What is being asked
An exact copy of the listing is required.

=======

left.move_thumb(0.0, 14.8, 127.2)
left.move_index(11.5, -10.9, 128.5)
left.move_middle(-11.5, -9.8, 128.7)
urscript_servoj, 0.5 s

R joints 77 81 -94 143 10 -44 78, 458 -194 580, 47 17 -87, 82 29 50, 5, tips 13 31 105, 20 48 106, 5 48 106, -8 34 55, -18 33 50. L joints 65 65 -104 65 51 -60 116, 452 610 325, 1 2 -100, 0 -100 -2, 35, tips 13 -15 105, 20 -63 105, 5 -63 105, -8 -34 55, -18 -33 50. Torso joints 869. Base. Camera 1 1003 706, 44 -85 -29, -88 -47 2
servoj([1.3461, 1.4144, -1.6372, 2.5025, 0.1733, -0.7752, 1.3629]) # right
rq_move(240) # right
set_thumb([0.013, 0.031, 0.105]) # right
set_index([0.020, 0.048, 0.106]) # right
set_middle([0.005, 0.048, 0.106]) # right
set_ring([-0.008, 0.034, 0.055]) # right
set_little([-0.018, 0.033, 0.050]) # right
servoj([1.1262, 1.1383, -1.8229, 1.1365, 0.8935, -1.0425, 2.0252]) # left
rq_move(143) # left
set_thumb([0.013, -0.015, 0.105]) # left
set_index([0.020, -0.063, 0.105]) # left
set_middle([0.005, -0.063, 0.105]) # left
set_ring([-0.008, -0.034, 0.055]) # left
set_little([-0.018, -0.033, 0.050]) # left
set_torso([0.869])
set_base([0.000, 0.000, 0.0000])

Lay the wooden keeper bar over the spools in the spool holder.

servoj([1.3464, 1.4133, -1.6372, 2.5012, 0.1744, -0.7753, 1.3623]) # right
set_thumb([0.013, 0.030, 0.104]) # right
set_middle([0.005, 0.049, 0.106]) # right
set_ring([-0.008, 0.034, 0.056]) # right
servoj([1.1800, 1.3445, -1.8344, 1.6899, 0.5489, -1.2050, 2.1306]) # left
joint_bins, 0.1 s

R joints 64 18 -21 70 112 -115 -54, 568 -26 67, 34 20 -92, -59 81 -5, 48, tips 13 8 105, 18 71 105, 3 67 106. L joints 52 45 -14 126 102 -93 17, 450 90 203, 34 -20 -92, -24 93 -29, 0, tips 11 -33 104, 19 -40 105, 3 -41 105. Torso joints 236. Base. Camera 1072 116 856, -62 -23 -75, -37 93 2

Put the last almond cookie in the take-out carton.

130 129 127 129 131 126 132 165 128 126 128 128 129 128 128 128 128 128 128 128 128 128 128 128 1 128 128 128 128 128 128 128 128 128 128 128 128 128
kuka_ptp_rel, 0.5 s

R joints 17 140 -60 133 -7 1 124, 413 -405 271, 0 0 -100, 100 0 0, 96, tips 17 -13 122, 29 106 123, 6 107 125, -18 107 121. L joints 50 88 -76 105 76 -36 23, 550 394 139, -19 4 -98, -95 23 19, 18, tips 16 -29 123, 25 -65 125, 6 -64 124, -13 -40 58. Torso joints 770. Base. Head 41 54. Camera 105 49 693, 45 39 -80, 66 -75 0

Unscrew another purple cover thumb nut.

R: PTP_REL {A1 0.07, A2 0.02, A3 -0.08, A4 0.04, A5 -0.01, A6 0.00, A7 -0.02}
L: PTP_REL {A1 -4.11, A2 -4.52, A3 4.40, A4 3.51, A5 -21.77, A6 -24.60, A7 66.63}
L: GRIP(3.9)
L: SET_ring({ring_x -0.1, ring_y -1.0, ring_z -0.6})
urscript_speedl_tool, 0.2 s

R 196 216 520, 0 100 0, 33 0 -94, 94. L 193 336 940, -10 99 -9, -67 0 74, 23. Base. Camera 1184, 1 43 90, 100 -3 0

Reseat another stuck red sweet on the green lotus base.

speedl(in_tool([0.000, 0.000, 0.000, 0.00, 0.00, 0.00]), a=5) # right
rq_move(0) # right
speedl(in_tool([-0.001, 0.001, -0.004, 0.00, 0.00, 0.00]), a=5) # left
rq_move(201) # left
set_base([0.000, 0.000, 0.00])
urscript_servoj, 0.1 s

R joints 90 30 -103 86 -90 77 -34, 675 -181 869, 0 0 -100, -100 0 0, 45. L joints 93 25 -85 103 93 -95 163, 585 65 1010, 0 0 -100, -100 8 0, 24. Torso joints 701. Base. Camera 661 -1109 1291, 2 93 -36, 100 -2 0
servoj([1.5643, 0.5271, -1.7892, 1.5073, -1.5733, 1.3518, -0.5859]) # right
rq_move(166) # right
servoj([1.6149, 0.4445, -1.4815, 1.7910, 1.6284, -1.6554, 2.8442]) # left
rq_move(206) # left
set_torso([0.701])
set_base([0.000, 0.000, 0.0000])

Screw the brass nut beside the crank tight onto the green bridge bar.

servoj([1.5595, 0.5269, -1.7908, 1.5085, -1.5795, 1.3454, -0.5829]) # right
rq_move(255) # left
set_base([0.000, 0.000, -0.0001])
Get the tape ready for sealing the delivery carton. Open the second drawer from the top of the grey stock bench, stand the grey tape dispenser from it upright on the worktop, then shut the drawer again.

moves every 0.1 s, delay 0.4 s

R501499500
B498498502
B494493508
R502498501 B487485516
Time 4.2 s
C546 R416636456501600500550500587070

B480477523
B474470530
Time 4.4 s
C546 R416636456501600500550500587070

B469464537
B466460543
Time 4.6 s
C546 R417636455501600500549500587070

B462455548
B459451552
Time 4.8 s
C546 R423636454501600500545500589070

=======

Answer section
left.move_thumb(0.0, 14.8, 127.2)
left.move_index(11.5, -10.9, 128.5)
left.move_middle(-11.5, -9.8, 128.7)
urscript_servoj, 0.5 s

R joints 77 81 -94 143 10 -44 78, 458 -194 580, 47 17 -87, 82 29 50, 5, tips 13 31 105, 20 48 106, 5 48 106, -8 34 55, -18 33 50. L joints 65 65 -104 65 51 -60 116, 452 610 325, 1 2 -100, 0 -100 -2, 35, tips 13 -15 105, 20 -63 105, 5 -63 105, -8 -34 55, -18 -33 50. Torso joints 869. Base. Camera 1 1003 706, 44 -85 -29, -88 -47 2
servoj([1.3461, 1.4144, -1.6372, 2.5025, 0.1733, -0.7752, 1.3629]) # right
rq_move(240) # right
set_thumb([0.013, 0.031, 0.105]) # right
set_index([0.020, 0.048, 0.106]) # right
set_middle([0.005, 0.048, 0.106]) # right
set_ring([-0.008, 0.034, 0.055]) # right
set_little([-0.018, 0.033, 0.050]) # right
servoj([1.1262, 1.1383, -1.8229, 1.1365, 0.8935, -1.0425, 2.0252]) # left
rq_move(143) # left
set_thumb([0.013, -0.015, 0.105]) # left
set_index([0.020, -0.063, 0.105]) # left
set_middle([0.005, -0.063, 0.105]) # left
set_ring([-0.008, -0.034, 0.055]) # left
set_little([-0.018, -0.033, 0.050]) # left
set_torso([0.869])
set_base([0.000, 0.000, 0.0000])

Lay the wooden keeper bar over the spools in the spool holder.

servoj([1.3464, 1.4133, -1.6372, 2.5012, 0.1744, -0.7753, 1.3623]) # right
set_thumb([0.013, 0.030, 0.104]) # right
set_middle([0.005, 0.049, 0.106]) # right
set_ring([-0.008, 0.034, 0.056]) # right
servoj([1.1800, 1.3445, -1.8344, 1.6899, 0.5489, -1.2050, 2.1306]) # left
joint_bins, 0.1 s

R joints 64 18 -21 70 112 -115 -54, 568 -26 67, 34 20 -92, -59 81 -5, 48, tips 13 8 105, 18 71 105, 3 67 106. L joints 52 45 -14 126 102 -93 17, 450 90 203, 34 -20 -92, -24 93 -29, 0, tips 11 -33 104, 19 -40 105, 3 -41 105. Torso joints 236. Base. Camera 1072 116 856, -62 -23 -75, -37 93 2

Put the last almond cookie in the take-out carton.

130 129 127 129 131 126 132 165 128 126 128 128 129 128 128 128 128 128 128 128 128 128 128 128 1 128 128 128 128 128 128 128 128 128 128 128 128 128
kuka_ptp_rel, 0.5 s

R joints 17 140 -60 133 -7 1 124, 413 -405 271, 0 0 -100, 100 0 0, 96, tips 17 -13 122, 29 106 123, 6 107 125, -18 107 121. L joints 50 88 -76 105 76 -36 23, 550 394 139, -19 4 -98, -95 23 19, 18, tips 16 -29 123, 25 -65 125, 6 -64 124, -13 -40 58. Torso joints 770. Base. Head 41 54. Camera 105 49 693, 45 39 -80, 66 -75 0

Unscrew another purple cover thumb nut.

R: PTP_REL {A1 0.07, A2 0.02, A3 -0.08, A4 0.04, A5 -0.01, A6 0.00, A7 -0.02}
L: PTP_REL {A1 -4.11, A2 -4.52, A3 4.40, A4 3.51, A5 -21.77, A6 -24.60, A7 66.63}
L: GRIP(3.9)
L: SET_ring({ring_x -0.1, ring_y -1.0, ring_z -0.6})
urscript_speedl_tool, 0.2 s

R 196 216 520, 0 100 0, 33 0 -94, 94. L 193 336 940, -10 99 -9, -67 0 74, 23. Base. Camera 1184, 1 43 90, 100 -3 0

Reseat another stuck red sweet on the green lotus base.

speedl(in_tool([0.000, 0.000, 0.000, 0.00, 0.00, 0.00]), a=5) # right
rq_move(0) # right
speedl(in_tool([-0.001, 0.001, -0.004, 0.00, 0.00, 0.00]), a=5) # left
rq_move(201) # left
set_base([0.000, 0.000, 0.00])
urscript_servoj, 0.1 s

R joints 90 30 -103 86 -90 77 -34, 675 -181 869, 0 0 -100, -100 0 0, 45. L joints 93 25 -85 103 93 -95 163, 585 65 1010, 0 0 -100, -100 8 0, 24. Torso joints 701. Base. Camera 661 -1109 1291, 2 93 -36, 100 -2 0
servoj([1.5643, 0.5271, -1.7892, 1.5073, -1.5733, 1.3518, -0.5859]) # right
rq_move(166) # right
servoj([1.6149, 0.4445, -1.4815, 1.7910, 1.6284, -1.6554, 2.8442]) # left
rq_move(206) # left
set_torso([0.701])
set_base([0.000, 0.000, 0.0000])

Screw the brass nut beside the crank tight onto the green bridge bar.

servoj([1.5595, 0.5269, -1.7908, 1.5085, -1.5795, 1.3454, -0.5829]) # right
rq_move(255) # left
set_base([0.000, 0.000, -0.0001])
Get the tape ready for sealing the delivery carton. Open the second drawer from the top of the grey stock bench, stand the grey tape dispenser from it upright on the worktop, then shut the drawer again.

moves every 0.1 s, delay 0.4 s

R501499500
B498498502
B494493508
R502498501 B487485516
Time 4.2 s
C546 R416636456501600500550500587070

B480477523
B474470530
Time 4.4 s
C546 R416636456501600500550500587070

B469464537
B466460543
Time 4.6 s
C546 R417636455501600500549500587070

B462455548
B459451552
Time 4.8 s
C546 R423636454501600500545500589070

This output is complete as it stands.